Fixed Rate Certificates Of Deposit
On a certificate of deposit, banks use the daily balance method to determine your interest. The bank agrees to pay you a particular interest rate, which it refers to as the annual percentage rate. The bank divides that rate by the number of days in the year. If you have a $100 CD and an annual interest rate of 3.65 percent, then you earn 1/365 of the annual interest on each day of the year. In this instance you would earn $0.01 on a daily basis which means that you earn $3.65 or 3.65 percent by the end of the year. Banks normally credit interest to the account on a monthly basis, annually or at maturity.

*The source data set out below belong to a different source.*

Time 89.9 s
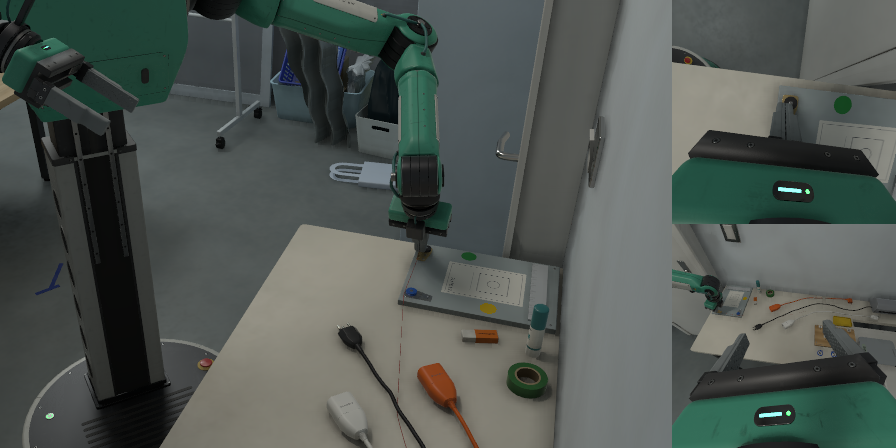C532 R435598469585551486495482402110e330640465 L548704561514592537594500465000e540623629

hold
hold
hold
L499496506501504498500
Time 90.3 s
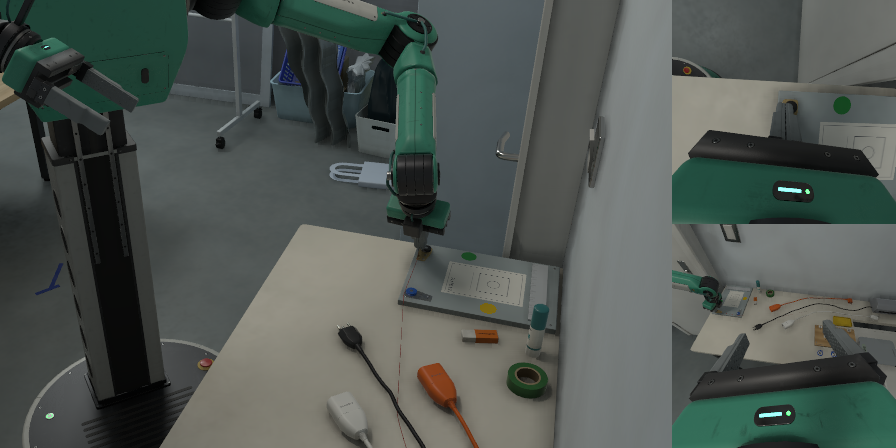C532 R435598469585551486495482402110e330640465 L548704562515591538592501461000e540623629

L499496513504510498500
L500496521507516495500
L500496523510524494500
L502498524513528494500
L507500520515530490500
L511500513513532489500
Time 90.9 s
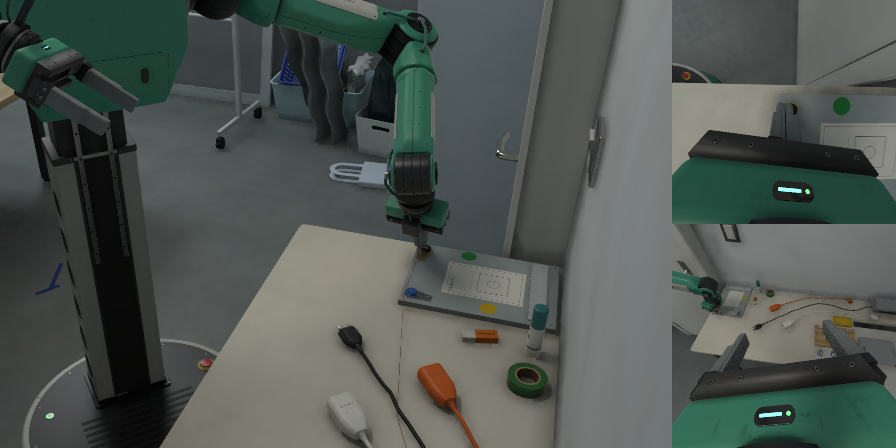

On a variable rate CD, your bank calculates interest in the same manner as on a fixed rate CD except that the annual percentage rate can change over the course of the CD term. Some banks offer so-called "step rate" CDs on which your interest rate increases every quarter. Other banks offer variable rate CDs on which the bank can change the rate at any time. You earn the initial interest rate using the daily balance method until the bank changes your rate. Thereafter, you continue to earn interest on a daily basis but at the new rate.
Some banks and brokerage firms sell market-linked CDs that track the performance of stock market indexes such as the Dow Jones Industrial Average. In many instances, you only receive a return if the index rises above a certain level -- and if it does, you typically earn a flat rate of interest. Your bank may agree to pay you 5 percent if the market rises over the course of the year but you receive nothing if the market stays flat or declines. Most market-linked CDs pay simple interest rather than compound interest. This means that if the market rises, your bank multiplies your CD balance by 5 percent and you receive a check for that amount. The bank does not add the interest to your account balance.
Bank savings, money market and checking accounts also use the daily balance method to calculate your interest. Typically, these accounts have variable interest rates. While you earn interest on a daily basis, your bank may opt to credit your interest to your account on a monthly or quarterly basis. However, when you deposit a non-cash item such as a check, into a CD, you begin to earn interest on the day of the deposit. With other types of accounts, you do not begin to earn interest until your bank has actually collected funds from the check writer's bank.
If you violate federal regulation D by frequently making more than six monthly withdrawals from your savings account, your bank can convert your savings into a non-interest-bearing account. On a CD, your bank can assess an interest penalty if you withdraw your funds before the end of the CD term. Penalties vary from bank to bank but can amount to several months of interest. When a CD matures, the interest rate drops to the default rate so you do not continue to earn interest at the same rate that your account earned during the actual CD term.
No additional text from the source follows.